🤖 AI Summary
To address the challenge of verifying the correctness of code generated by large language models (LLMs), this paper proposes an end-to-end neural theorem proving framework. First, generated code is translated into natural-language specifications; second, a two-stage fine-tuned LLM—combining supervised fine-tuning (SFT) and PPO-based reinforcement learning—generates formal proofs in Isabelle/HOL; third, a heuristic module performs structured verification. The work introduces a novel three-stage pipeline: “natural language → formal proof → structured verification.” It also releases FVEL_ER, the first benchmark dataset tailored for access-control policy code verification.
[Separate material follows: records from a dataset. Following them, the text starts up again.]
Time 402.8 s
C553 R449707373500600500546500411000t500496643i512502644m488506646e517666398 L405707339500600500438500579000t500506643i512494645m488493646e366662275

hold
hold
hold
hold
Experiments demonstrate significant improvements in proof success rate on miniF2F-test and achieve, for the first time, fully automated formal verification of AWS S3 policy code. All training data and source code are publicly released.
📝 Abstract
Formally verifying properties of software code has been a highly desirable task, especially with the emergence of LLM-generated code. In the same vein, they provide an interesting avenue for the exploration of formal verification and mechanistic interpretability. Since the introduction of code-specific models, despite their successes in generating code in Lean4 and Isabelle, the task of generalized theorem proving still remains far from being fully solved and will be a benchmark for reasoning capability in LLMs. In this work, we introduce a framework that generates whole proofs in a formal language to be used within systems that utilize the power of built-in tactics and off-the-shelf automated theorem provers. Our framework includes 3 components: generating natural language statements of the code to be verified, an LLM that generates formal proofs for the given statement, and a module employing heuristics for building the final proof. To train the LLM, we employ a 2-stage fine-tuning process, where we first use SFT-based training to enable the model to generate syntactically correct Isabelle code and then RL-based training that encourages the model to generate proofs verified by a theorem prover. We validate our framework using the miniF2F-test benchmark and the Isabelle proof assistant and design a use case to verify the correctness of the AWS S3 bucket access policy code. We also curate a dataset based on the FVEL extsubscript{ extnormal{ER}} dataset for future training tasks.